Ich habe die Tournee ja nicht gewollt
ja nicht machen wollen
ich war immer gegen diese Tournee
aber weil sie mich immerfort gepeinigt hat
mit ihrer guten Landluft
habe ich nachgegeben
Lungenkranke schwierige Leute
kaum auszuhalten
Weltbeherrscher sozusagen
Niederträchtigkeitsfanatiker
Die gute Landluft
die wir auf der Tournee haben
hat sie immer wieder gesagt
und dabei ist es nichts als Gestank
und ihr Zustand
war noch nie so schlecht wie jetzt
Ein heruntergekommener Erbe der romantischen Poetik, der Begriffe wie Imitation, Phantasie, Geist, das
Poetische, Genie, das Schöpferische, die Schönheit, hochhält, Begriffe, an denen man sich erwärmen wollte, seit
die Welt entzaubert wurde und mit der Klarheit der Kälte zuzunehmen begann. Begriffe, die auch der
unzeitgemäße Großvater Thomas Bernhards zu seiner Kunstreligion und zu Leitworten für seinen Enkel gemacht
hatte.
So ist in Bruscon und seiner Familientruppe wieder Bernhards Familienstück zu erkennen, mit dem
kunstbessenen Großvater im Mittelpunkt, dem sich die anderen 3 Familienmitglieder, Bernhards Mutter, Onkel
und Großmutter, bedingungslos unterworfen hatten.

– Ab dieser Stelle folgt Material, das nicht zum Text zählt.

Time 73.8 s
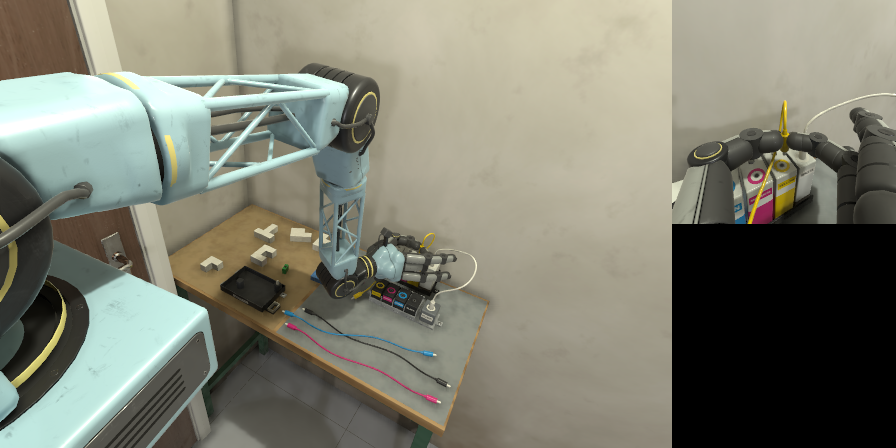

Wie Bruscons 4-köpfige Truppe waren sie durch halb Europa gezogen, jahrelang auf der Suche nach
Anerkennung und künstlerischem Erfolg. Und wie Bruscon trat auch der Großvater als großer Herr mit höchsten
künstlerischen Ansprüchen auf, hinter denen die ängstlich verborgene Einsicht stand, mit seinem Unternehmen
gescheitert zu sein. Was sie besaßen, war, wie im Theatermacher, nicht viel mehr, als was sich in Wäschekorb
und Kiste unterbringen ließ.
Bernhards Großvater pflegte normalerweise eine Leinenkappe zu tragen. So muß natürlich auch Bruscon eine
haben:
Extralange Hosen
trug ich damals
und eine Leinenkappe auf dem Kopf
Ich nannte sie meine Vorteilskappe
weil ich bald darauf gekommen war
daß es unter dieser Kappe zu denken
ein Vorteil war
Wollte ich klar denken
setzte ich diese Kappe auf
die Leinenkappe
die ich von meinem Großvater mütterlicherseits
geerbt habe
Und stellen Sie sich vor
es war mir auch in der Großstadt nicht möglich
ohne diese Leinenkappe meines Großvaters zu denken
jedenfalls nicht mit der notwendigen Klarheit
die ich mir zum Prinzip gemacht habe
schließlich hatte ich diese Leinenkappe
während der ganzen Arbeit an meiner Komödie auf
Nehme ich die Kappe herunter
ist meine Komödie vernichtet
habe ich gedacht
und ich habe sie die ganzen neun Jahre
die ich an meiner Komödie geschrieben habe
eben an unserem Rad der Geschichte
aufbehalten
Die Riesenromane Johannes Freumbichlers kehren wieder in Bruscons Riesendrama, die Kinder Farald und Herta
in Ferrucio und Sarah, und an der Nierengeschichte, an der Bruscon leidet, ist Freumbichler im Februar 1949
gestorben. Wie Bruscon könnte auch der erfolglose, verarmte Schriftsteller Johannes Freumbichler die Größe
seiner Misere seines Lebens in dem fragmentarischen Satz ausdrücken, den die Tochter des Theatermachers
wieder und wieder nachsprechen muß, weil er dem Kunsttyrannen nie andächtig genug gesprochen werden kann:
Wenn wir die Schönheit nicht besitzen
und durch und durch ein kranker Geist
und mittellos bis in die Seele sind.